Happy as Lazzaro is the third feature from Italian director Alice Rohrwacher. It’s a strange film, outlining a tale of a callous tobacco baroness, her feckless son, and the damage their self-interest inflicts on a small group of poor agricultural labourers who believe themselves to be indentured serfs. We see events unfold from the perspective of one of their number, a young boy called Lazzaro. This unhappy group toil relentlessly, unaware that Italy has outlawed share-cropping, and with it the system of indentured servitude that lingered in the Italian countryside. Effectively, the workers see themselves as ‘belonging’ to the Marchesa (played by a chilly Nicoletta Braschi).
When the Marchesa’s chain-smoking teenage son visits the remote estate, he entangles the guileless Lazzaro in his plot to inveigle money from his cold and distant mother. The plot fails miserably, of course, but it puts into motion the events that lead to the ‘liberation’ of these hoodwinked rustics.
Adriano Tardiolo plays Lazzaro as a moon-faced innocent. The son of nobody, but the dogsbody for the extended family network that comprises the labourers. Luca Chikovani plays the cynically entitled Tancredi – who makes a pretence of disapproval for his mother’s swindle, but perpetuates the lie regardless.

When the Marchesa’s bizarre ruse is rumbled, her former serfs must find their feet in the modern Italy – and the film seeks to draw sharp lines between the status of the underclass across the ages.

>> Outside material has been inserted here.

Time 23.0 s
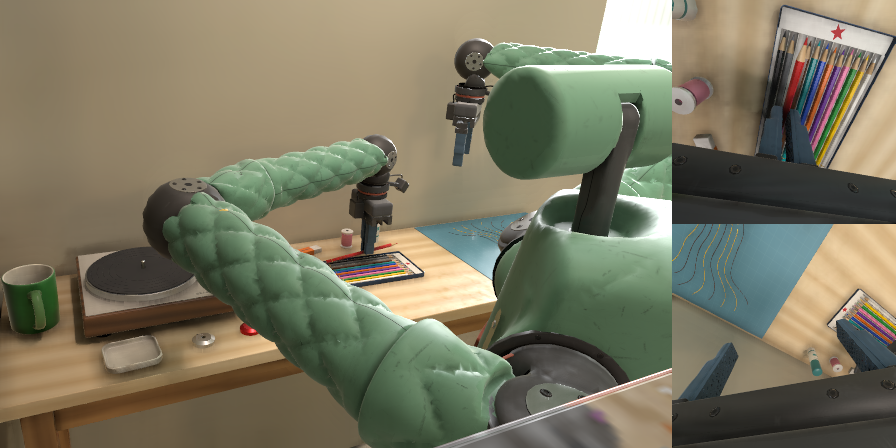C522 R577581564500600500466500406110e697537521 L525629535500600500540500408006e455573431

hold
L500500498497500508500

Happy as Lazzaro is an allegory about exploitation, and the worst of humanity. Lazzaro is a symbol of goodness, and the film asks whether goodness can survive in the world. Initially, I read the film as attempting to make a statement on the shift to modernity and the exploitation inherent in this slow revolution. But I don’t like this reading. We’re clearly shown a modern remnant of a semi-feudal system albeit one operating illegally. This glimpse is reminder enough that ‘pre-modern’ entailed plenty of exploitation, and that it’s a false start to mythologise the past in this way. Through every age, it seems clear, there have been elites and with them, a put-upon peasantry. Whether in the pre-modern, the modern, or the late-modern of neoliberal capitalism.
Rohrwacher has discussed the ideas behind the film in relation to the experience of migrants and refugees, persons who have no experience of modernity or urban living, who are suddenly destitute in a dystopian cityscape. The panic of a refugee crisis is certainly a motivating theme of Italian politics right now. The film shows the new serfdom of migrant labour in the agricultural sector, as persons assemble to make the lowest bid for back-breaking work, while being told how lucky they are to have it. In her allegory, the displaced peasant workers of the Marchesa’s estate arrive as migrants from a pre-modern age, and Rohrwacher chronicles their navigation of 21st-century city life.

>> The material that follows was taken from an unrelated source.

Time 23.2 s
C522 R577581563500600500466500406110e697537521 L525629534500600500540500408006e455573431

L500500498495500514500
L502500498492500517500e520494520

In the postlapserian second half of the film, after the rumble and the expulsion, Alba Rohrwacher slides into a role as one of the former child labourers. Rohrwacher brings a wonderful humaneness to the part – a warmth that brings something new and needed to an otherwise bleak story. Lazzaro himself, our hapless protagonist, offers a pitiable figure, into which we can pour ideas of vulnerability and fragility, but on his own he makes for a curious central figure, more automaton than hero.
The time jump is a fascinating instance of surrealism or magical realism, or whatever you want to call it, if you were being crude, you could call it fantasy. The film doesn’t make any heavy-handed judgements on which life was better – living the lie or bearing the reality. In the end, it invites the viewer to draw the parallels between both.
One of the starkest elements of the film is the physical Italy that it depicts. This is an Italy on film that is defiantly not romantic. The film makes strange with the Italian countryside, in a way I have not seen Italy on screen before.
The film’s vision falters somewhat as it nears its end. The imagery in these final scenes is no longer useful, or else I just found it difficult to navigate the signs. Either way, I felt I had lost the film’s story, or it had lost me. Nevertheless, as I left the cinema (and still) I tried to think about how it could be interpreted.
Happy as Lazzaro is a strange vision – a compelling story of innocence lost that invites many readings and operates, perhaps most successfully, as a fable about exploitation through the ages.